Additionally, the Otis report found that workers in Los Angeles County earned 50% of all wages across the domestic film and TV industry last year.

With the exception of New York — long a production stronghold — film and TV activity outside of Los Angeles was spread pretty evenly throughout other parts of the country, leading Otis College to conclude that there is no “New Hollywood” on the horizon.

The new report tracks the pivotal decade from 2013 — when Netflix launched the streaming revolution with the release of “House of Cards” — to early 2024, immediately following the Hollywood writers’ and actors’ strikes.

“Los Angeles is still the apex of the entertainment industry, but the industry itself is undergoing once-in-a-generation changes,” Patrick Adler, principal at Westwood Economics and Planning Associates, said in a statement.

“It is less dependent on film and television studios, more oriented toward online content creation, live events and gaming, and also much more technical and managerial than ever. What it means to work in Hollywood is starkly different today than even 10 years ago.”

According to the study, film and TV currently covers about 52% of the entertainment business in Los Angeles County, coming in 12% behind 2013. Employment levels spanning film, TV, sound, broadcasting and print media — all labeled “traditional” entertainment fields by Otis — have similarly fallen roughly 9% from 2013 to 2024.

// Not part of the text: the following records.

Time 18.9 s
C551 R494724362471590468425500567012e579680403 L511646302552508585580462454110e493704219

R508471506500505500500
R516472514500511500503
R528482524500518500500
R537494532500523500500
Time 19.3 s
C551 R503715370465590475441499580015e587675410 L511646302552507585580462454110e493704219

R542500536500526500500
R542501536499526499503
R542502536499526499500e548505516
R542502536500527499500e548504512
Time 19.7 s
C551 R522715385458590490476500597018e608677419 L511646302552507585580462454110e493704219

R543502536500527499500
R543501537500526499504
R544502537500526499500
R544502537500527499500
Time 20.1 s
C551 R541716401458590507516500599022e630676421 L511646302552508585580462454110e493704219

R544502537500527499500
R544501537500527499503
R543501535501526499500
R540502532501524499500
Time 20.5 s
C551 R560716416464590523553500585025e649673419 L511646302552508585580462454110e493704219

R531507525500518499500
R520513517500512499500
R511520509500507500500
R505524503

The waning prominence of film and TV coincides with a drop in production, which is still down 9% from pre-strike levels, according to the report. Film and TV employment in Los Angeles County is 19% lower than it was prior to the work stoppages — leaving thousands of writers, crew members and other entertainment workers in a state of financial and emotional distress.

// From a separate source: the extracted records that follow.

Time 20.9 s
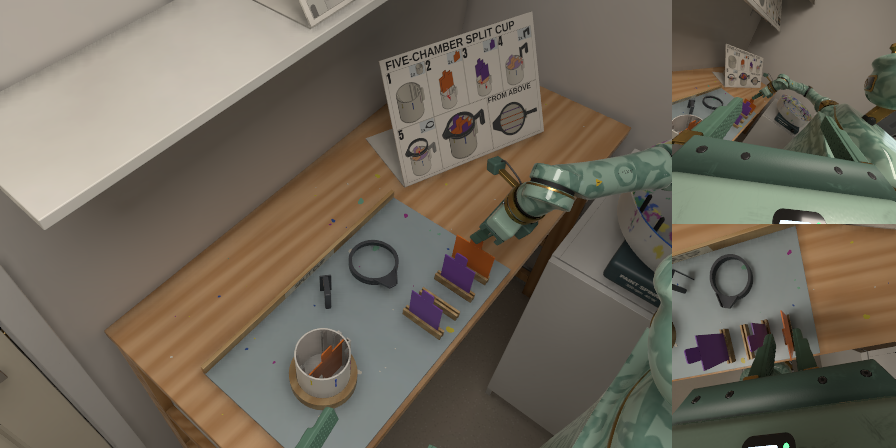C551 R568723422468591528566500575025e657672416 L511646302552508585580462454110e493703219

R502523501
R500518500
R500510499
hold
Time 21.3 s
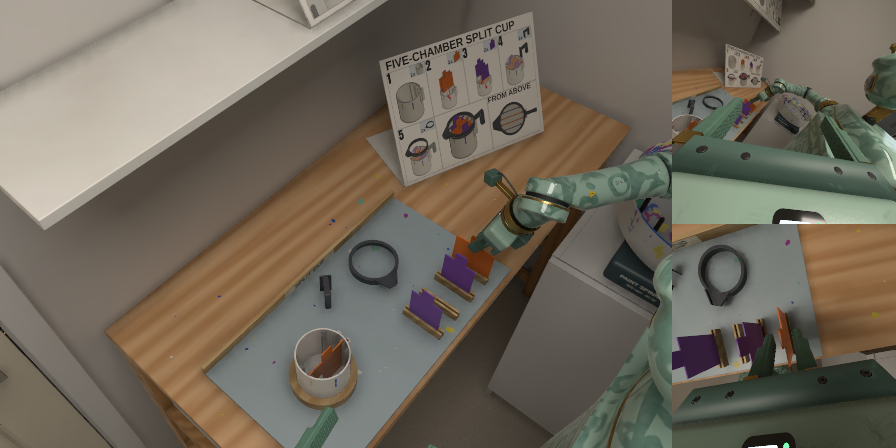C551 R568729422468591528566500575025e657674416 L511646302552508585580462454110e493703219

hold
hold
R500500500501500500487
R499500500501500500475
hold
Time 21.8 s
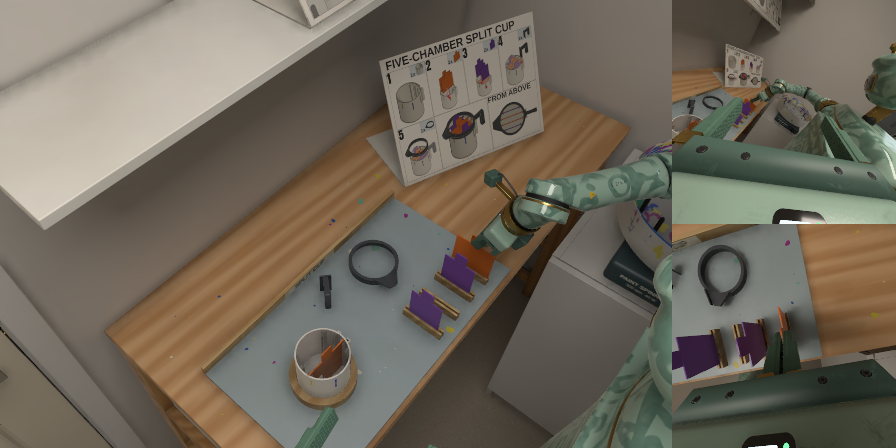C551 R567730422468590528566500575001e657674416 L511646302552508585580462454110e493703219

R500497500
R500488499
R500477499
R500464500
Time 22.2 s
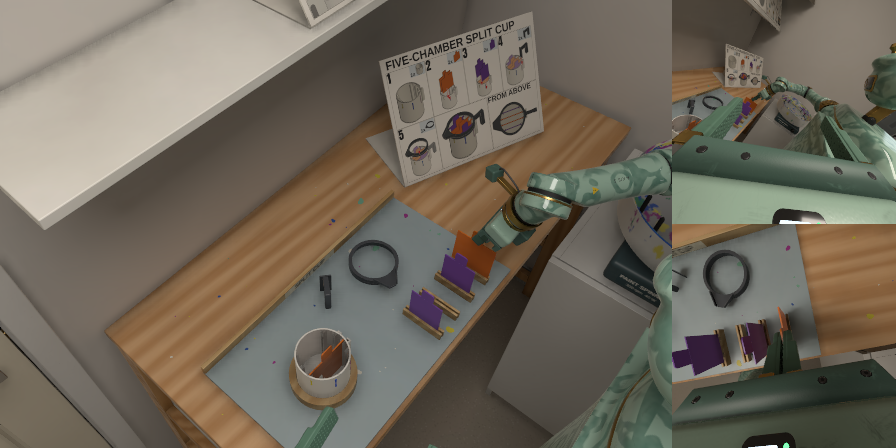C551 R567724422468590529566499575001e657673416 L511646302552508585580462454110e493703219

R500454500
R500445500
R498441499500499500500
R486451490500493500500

Otis College previously reported that entertainment employment in the greater Los Angeles area plummeted by 17% during the overlapping writers’ and actors’ strikes.

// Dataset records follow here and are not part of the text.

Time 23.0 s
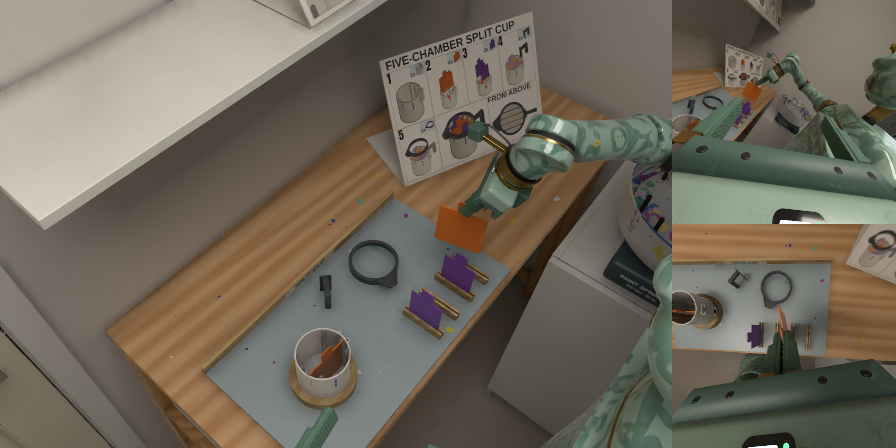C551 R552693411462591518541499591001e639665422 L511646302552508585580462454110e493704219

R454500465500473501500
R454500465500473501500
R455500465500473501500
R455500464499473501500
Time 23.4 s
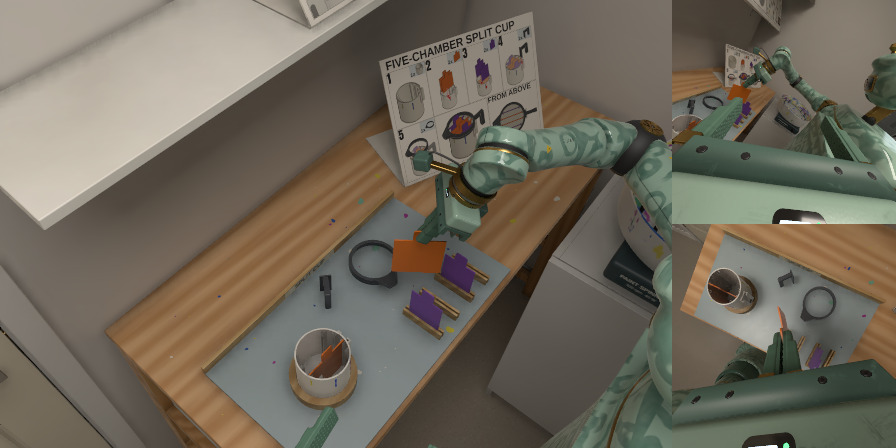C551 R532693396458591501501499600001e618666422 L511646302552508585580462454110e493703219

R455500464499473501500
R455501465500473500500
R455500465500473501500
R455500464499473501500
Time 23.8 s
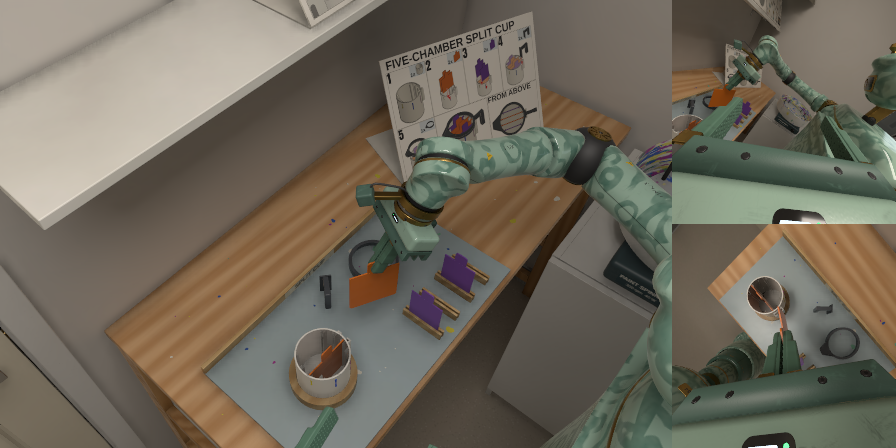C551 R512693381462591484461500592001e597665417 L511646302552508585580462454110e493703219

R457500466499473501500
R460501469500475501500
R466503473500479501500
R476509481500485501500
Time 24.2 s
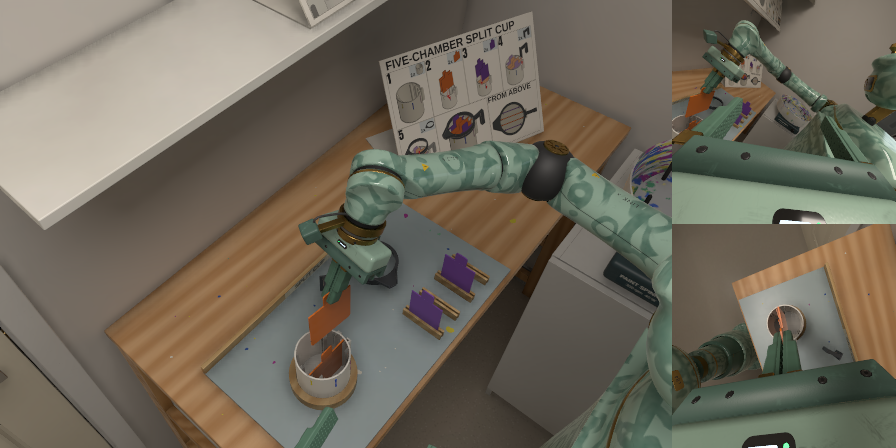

Previous reporting by The Times illustrates that the production and employment crisis in Los Angeles predates the walkouts and can be largely attributed to an ongoing industry contraction following studios’ overspending during the streaming wars.

As a result, film, TV, commercial and other production activity in the first quarter of 2024 was about 20% below the five-year average, according to FilmLA, a nonprofit organization that tracks on-location production in the Greater Los Angeles area.

Meanwhile, job growth in “modern” entertainment sectors — identified as software publishing, video gaming, social media, streaming, performing arts, live sports and “independent artists” — rose 53% between 2013 and 2024, Otis College reported.

The fastest-growing corner of the entertainment industry in the county is software publishing (including video games), which has jumped 149% in the last decade. Film, TV and traditional publishing are the only areas that have seen a decline.

The report also determined that the number of college-educated workers in the Los Angeles entertainment industry increased from 46% to 68% between 2000 and 2022.

Creative and management positions accounted for 59% of entertainment jobs in 2013 and had risen to 66% by 2022. Meanwhile, the amount of manual occupations, such as transportation, cleaning, groundskeeping and construction, had declined.

Additionally, the entertainment workforce over the last decade has become more racially diverse. The share of white workers in creative fields decreased between 2013 and 2022, while employment for all other racial groups grew, the report indicates.

“My hope is that the trends identified in this study and our ongoing Otis College Report on the Creative Economy give industry leaders and policymakers insight into the needs of an evolving workforce,” Charles Hirschhorn, president of Otis College, said in a statement, “one that requires more training, investment and education than ever before.”